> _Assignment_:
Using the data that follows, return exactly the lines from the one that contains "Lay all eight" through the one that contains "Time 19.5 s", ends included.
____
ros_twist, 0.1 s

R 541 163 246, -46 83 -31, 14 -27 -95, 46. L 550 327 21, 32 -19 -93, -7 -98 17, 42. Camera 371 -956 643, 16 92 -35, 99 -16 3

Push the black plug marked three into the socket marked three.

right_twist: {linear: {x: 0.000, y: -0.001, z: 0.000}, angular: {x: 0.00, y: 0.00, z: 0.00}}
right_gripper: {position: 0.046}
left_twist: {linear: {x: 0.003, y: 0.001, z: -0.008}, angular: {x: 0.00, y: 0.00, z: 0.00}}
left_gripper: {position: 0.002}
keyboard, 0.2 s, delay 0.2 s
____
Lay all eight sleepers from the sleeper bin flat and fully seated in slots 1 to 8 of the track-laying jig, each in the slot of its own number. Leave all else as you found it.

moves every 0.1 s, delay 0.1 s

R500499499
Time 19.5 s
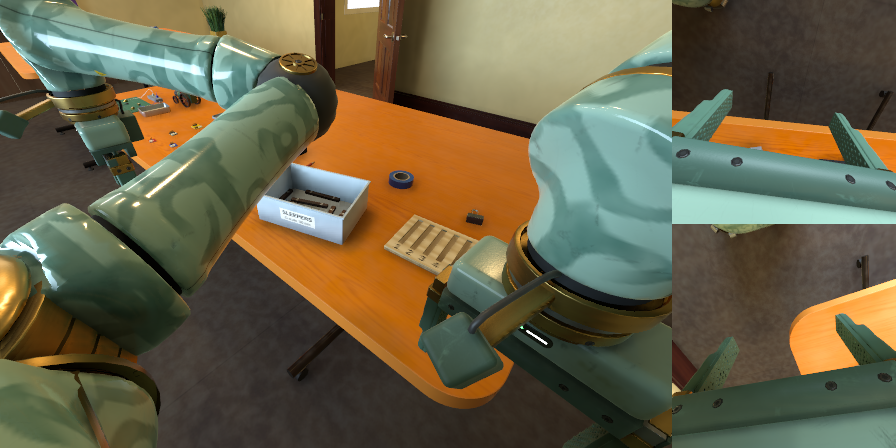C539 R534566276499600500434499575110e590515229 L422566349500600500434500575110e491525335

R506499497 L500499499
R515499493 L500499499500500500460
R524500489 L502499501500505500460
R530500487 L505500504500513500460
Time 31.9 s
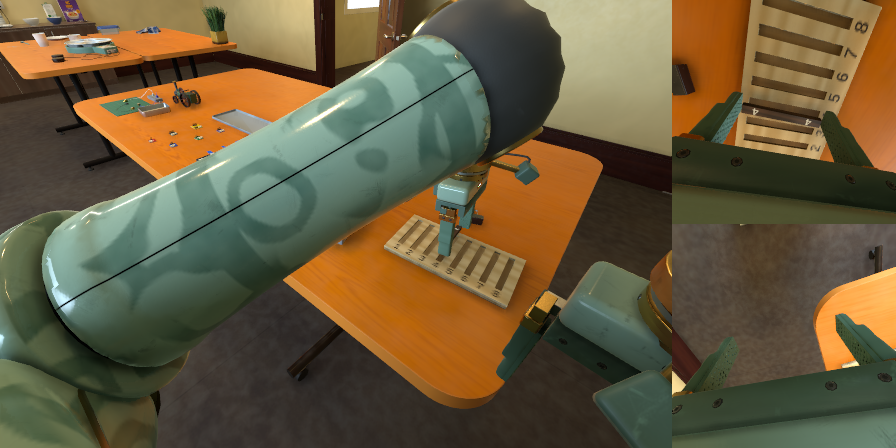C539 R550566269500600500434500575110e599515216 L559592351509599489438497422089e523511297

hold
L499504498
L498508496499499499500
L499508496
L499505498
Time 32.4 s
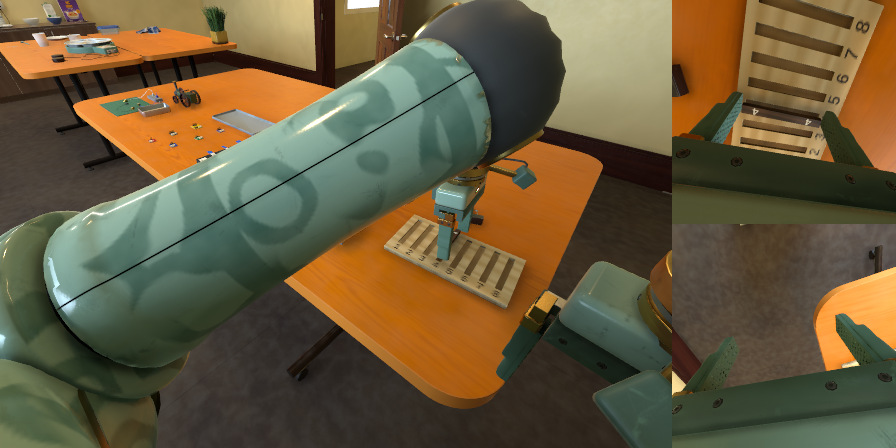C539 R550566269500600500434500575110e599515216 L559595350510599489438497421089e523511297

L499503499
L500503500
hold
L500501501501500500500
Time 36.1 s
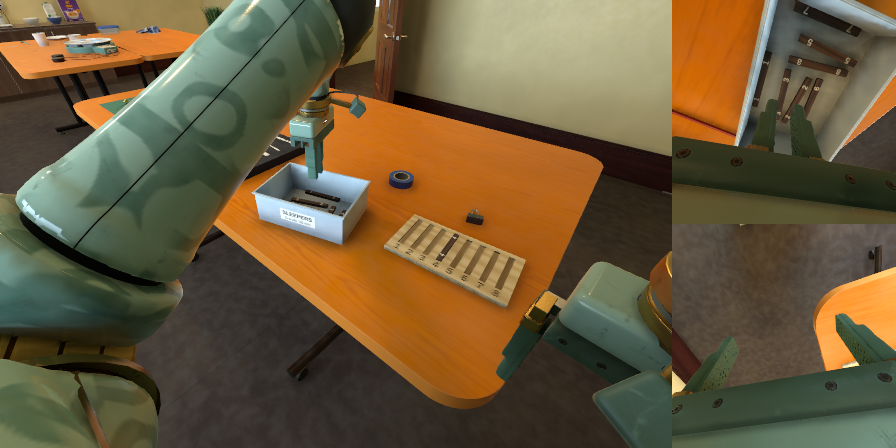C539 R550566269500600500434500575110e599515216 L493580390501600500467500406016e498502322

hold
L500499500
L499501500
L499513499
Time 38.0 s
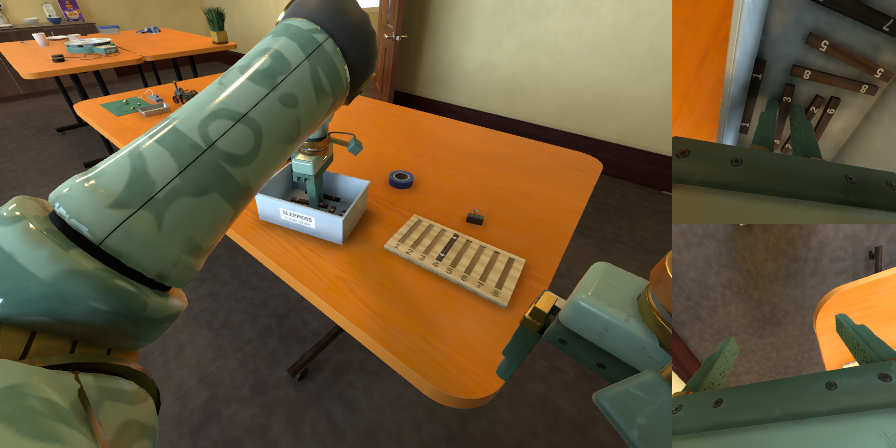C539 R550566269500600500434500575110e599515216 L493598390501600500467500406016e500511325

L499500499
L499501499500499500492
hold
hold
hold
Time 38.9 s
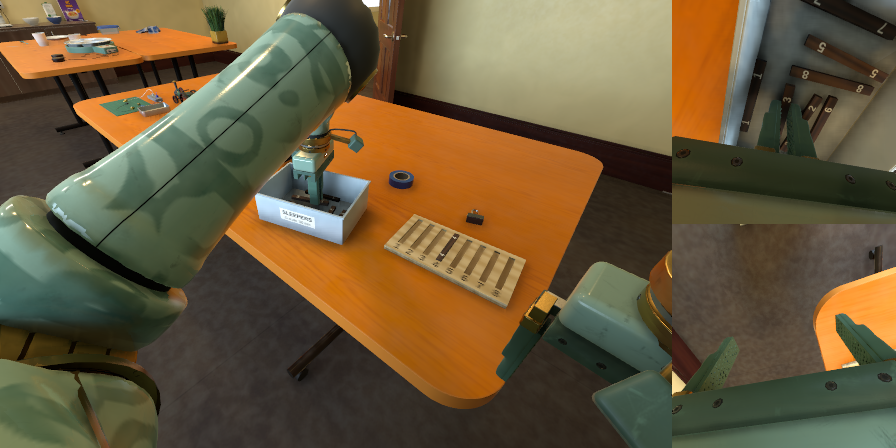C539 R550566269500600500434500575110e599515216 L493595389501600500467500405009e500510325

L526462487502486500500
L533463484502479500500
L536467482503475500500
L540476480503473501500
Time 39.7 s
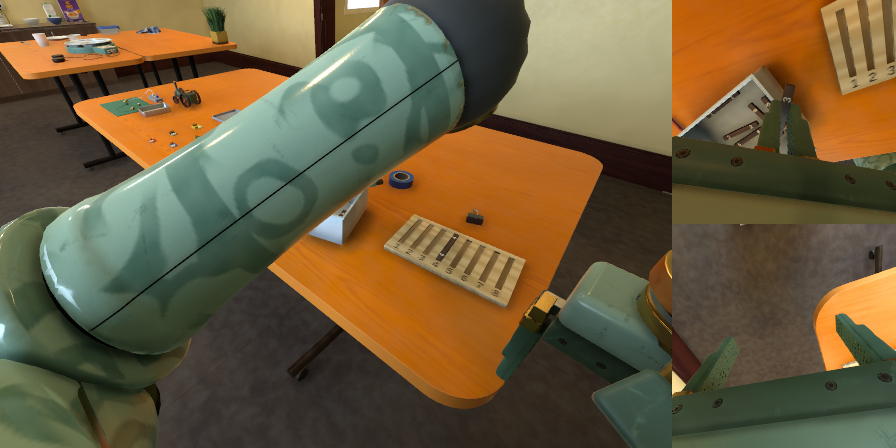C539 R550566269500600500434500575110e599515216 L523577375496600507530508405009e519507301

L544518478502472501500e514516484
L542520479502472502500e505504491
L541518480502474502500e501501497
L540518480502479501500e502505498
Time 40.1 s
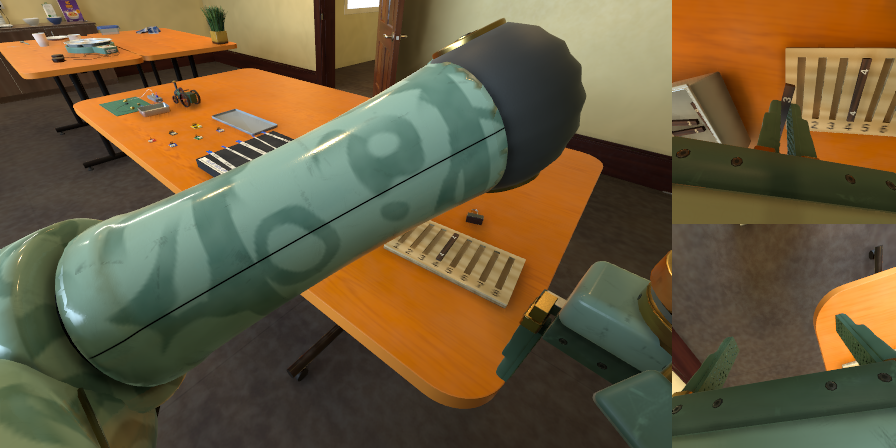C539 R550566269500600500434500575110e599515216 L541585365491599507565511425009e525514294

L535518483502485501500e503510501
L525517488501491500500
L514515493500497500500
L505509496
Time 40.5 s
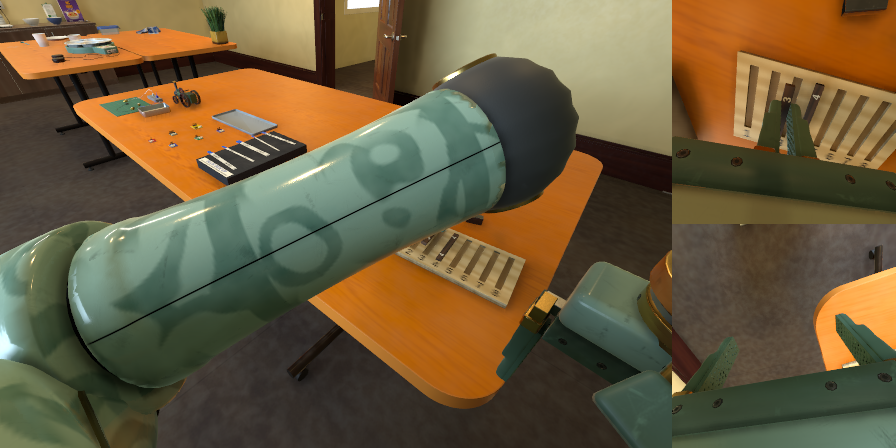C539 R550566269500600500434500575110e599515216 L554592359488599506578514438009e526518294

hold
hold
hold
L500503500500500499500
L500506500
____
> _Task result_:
Lay all eight sleepers from the sleeper bin flat and fully seated in slots 1 to 8 of the track-laying jig, each in the slot of its own number. Leave all else as you found it.

moves every 0.1 s, delay 0.1 s

R500499499
Time 19.5 s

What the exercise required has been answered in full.